Large dedicated corporate investors can provide a comparatively stable capital base for managing agencies and allow them to develop longer term plans and strategies, even if they still have to reconstitute syndicates every year under the system of the annual venture.

But, says Charles Graham, they do present a potential threat to the future of Lloyd's as a market place. "I do not see the main conflict as being between limited and unlimited capital; the key issue is whether the market should be supported by large blocks of dedicated capacity or by smaller capital providers supporting a spread of businesses.

"Diversity of capital is critical to the survival of the subscription market and to the market's ability to rejuvenate itself by setting up new syndicates and new agencies. The size of some of the new Lloyd's players is also a threat. If ACE suddenly withdrew, it would have a big effect on confidence in the market as a whole."

Two factors unique to Lloyd's seem to offset this concern about concentration. One is the tenacity of the remaining individual Names. The other is the advantage which Lloyd's offers niche and start up operations.

Although the number of individual Names has fallen below 7,000 from the peak of 34,218 in 1989, those who remain are far from packing their tents and leaving it to the big corporates to fight out. In 1996, one Name bought a £1.9 million line of capacity on a single syndicate.

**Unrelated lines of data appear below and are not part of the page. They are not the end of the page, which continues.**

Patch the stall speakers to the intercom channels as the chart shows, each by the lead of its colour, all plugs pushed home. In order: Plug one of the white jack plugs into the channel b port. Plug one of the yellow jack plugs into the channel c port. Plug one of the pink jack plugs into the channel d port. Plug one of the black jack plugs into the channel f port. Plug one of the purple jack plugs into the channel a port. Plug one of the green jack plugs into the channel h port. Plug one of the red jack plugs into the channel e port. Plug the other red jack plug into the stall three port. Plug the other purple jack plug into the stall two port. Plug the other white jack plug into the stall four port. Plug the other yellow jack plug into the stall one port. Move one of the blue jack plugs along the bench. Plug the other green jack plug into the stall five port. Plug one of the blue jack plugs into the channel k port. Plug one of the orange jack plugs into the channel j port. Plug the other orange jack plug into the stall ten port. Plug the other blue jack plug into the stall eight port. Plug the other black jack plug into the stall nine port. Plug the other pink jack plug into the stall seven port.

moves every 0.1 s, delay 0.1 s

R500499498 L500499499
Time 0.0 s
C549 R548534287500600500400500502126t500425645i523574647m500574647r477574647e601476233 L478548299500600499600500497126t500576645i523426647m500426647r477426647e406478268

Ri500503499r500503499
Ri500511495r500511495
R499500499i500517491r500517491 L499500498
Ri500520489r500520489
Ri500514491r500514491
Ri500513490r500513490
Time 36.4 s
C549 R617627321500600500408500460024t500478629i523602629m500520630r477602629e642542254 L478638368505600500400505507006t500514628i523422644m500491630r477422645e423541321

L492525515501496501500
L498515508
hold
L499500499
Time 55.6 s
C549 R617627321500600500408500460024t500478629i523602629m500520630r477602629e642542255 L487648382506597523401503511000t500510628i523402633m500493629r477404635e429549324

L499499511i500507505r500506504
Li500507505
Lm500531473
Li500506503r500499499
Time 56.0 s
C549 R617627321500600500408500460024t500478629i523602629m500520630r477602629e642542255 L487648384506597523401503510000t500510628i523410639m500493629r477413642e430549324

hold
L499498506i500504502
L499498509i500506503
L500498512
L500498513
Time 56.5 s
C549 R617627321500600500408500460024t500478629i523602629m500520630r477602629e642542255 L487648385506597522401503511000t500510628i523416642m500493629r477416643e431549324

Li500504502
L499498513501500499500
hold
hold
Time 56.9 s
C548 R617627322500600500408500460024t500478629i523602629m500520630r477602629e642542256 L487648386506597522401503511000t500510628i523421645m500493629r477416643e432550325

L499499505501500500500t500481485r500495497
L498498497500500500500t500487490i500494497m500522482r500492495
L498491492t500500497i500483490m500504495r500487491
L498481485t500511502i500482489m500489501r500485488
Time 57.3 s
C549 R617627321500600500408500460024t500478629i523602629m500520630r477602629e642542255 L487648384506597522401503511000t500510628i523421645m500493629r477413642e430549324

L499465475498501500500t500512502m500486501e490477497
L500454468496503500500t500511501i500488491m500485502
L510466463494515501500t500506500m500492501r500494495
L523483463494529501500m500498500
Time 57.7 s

The wave of takeovers and mergers among international reinsurers is sometimes expected to result in breakaway ventures, but the barriers to entry for new entrants are high - except in Lloyd's. Though investors hoping to become serious players in the market are unlikely to opt for the absolute basic £500,000 minimum capital, it would still be possible to start respectably with less than the £50 to £100 million generally regarded as essential in the London company market and significantly more in the international market.

Provided the people and companies involved are found suitable by Lloyd's, they can take immediate advantage of Lloyd's worldwide licences, sophisticated distribution network, a strong brand name and an "A" rating from Best's.

This diversity is important. Chris Hitchings argues that if Lloyd's abandons the annual venture and becomes a "bourse" of a few large insurance company controlled underwriting businesses, it would be modelling the Lloyd's of the future on the failed New York insurance exchange.

"If Lloyd's goes down that road," he says, "historians will one day wonder why the only insurance exchange to have survived the great insurance crisis of the late 1980s promptly modelled its financial structure precisely on one of the ones that did not."

Lee Coppack is co-editor of Global Reinsurance. She has been an insurance writer and analyst for nearly 20 years.